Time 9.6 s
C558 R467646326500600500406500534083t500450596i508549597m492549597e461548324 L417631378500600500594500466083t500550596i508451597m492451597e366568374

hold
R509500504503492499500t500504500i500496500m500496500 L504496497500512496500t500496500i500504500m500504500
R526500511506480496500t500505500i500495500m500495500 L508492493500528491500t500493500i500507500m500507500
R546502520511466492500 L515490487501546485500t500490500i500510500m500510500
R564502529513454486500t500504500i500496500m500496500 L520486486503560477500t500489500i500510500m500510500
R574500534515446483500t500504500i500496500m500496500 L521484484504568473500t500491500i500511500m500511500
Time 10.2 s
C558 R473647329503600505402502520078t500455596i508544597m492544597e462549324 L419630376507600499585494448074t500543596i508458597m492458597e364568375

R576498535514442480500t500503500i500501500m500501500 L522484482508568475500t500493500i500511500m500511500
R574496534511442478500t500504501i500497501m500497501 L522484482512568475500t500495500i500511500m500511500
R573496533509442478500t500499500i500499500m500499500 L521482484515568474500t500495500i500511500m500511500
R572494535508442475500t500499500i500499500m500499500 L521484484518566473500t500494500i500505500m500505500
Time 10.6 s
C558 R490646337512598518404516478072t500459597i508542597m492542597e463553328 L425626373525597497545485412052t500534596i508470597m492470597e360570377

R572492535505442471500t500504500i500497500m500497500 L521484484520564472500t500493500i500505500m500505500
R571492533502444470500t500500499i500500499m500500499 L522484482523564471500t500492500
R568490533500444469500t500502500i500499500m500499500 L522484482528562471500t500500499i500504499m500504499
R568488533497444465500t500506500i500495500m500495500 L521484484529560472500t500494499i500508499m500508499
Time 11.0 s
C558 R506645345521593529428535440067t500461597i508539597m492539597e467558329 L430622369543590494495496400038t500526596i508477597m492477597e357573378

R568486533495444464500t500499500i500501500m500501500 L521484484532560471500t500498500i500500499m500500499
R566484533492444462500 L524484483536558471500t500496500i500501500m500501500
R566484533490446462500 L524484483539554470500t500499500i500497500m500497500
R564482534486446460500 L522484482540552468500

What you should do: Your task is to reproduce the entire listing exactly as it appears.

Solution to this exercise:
Time 9.6 s
C558 R467646326500600500406500534083t500450596i508549597m492549597e461548324 L417631378500600500594500466083t500550596i508451597m492451597e366568374

hold
R509500504503492499500t500504500i500496500m500496500 L504496497500512496500t500496500i500504500m500504500
R526500511506480496500t500505500i500495500m500495500 L508492493500528491500t500493500i500507500m500507500
R546502520511466492500 L515490487501546485500t500490500i500510500m500510500
R564502529513454486500t500504500i500496500m500496500 L520486486503560477500t500489500i500510500m500510500
R574500534515446483500t500504500i500496500m500496500 L521484484504568473500t500491500i500511500m500511500
Time 10.2 s
C558 R473647329503600505402502520078t500455596i508544597m492544597e462549324 L419630376507600499585494448074t500543596i508458597m492458597e364568375

R576498535514442480500t500503500i500501500m500501500 L522484482508568475500t500493500i500511500m500511500
R574496534511442478500t500504501i500497501m500497501 L522484482512568475500t500495500i500511500m500511500
R573496533509442478500t500499500i500499500m500499500 L521482484515568474500t500495500i500511500m500511500
R572494535508442475500t500499500i500499500m500499500 L521484484518566473500t500494500i500505500m500505500
Time 10.6 s
C558 R490646337512598518404516478072t500459597i508542597m492542597e463553328 L425626373525597497545485412052t500534596i508470597m492470597e360570377

R572492535505442471500t500504500i500497500m500497500 L521484484520564472500t500493500i500505500m500505500
R571492533502444470500t500500499i500500499m500500499 L522484482523564471500t500492500
R568490533500444469500t500502500i500499500m500499500 L522484482528562471500t500500499i500504499m500504499
R568488533497444465500t500506500i500495500m500495500 L521484484529560472500t500494499i500508499m500508499
Time 11.0 s
C558 R506645345521593529428535440067t500461597i508539597m492539597e467558329 L430622369543590494495496400038t500526596i508477597m492477597e357573378

R568486533495444464500t500499500i500501500m500501500 L521484484532560471500t500498500i500500499m500500499
R566484533492444462500 L524484483536558471500t500496500i500501500m500501500
R566484533490446462500 L524484483539554470500t500499500i500497500m500497500
R564482534486446460500 L522484482540552468500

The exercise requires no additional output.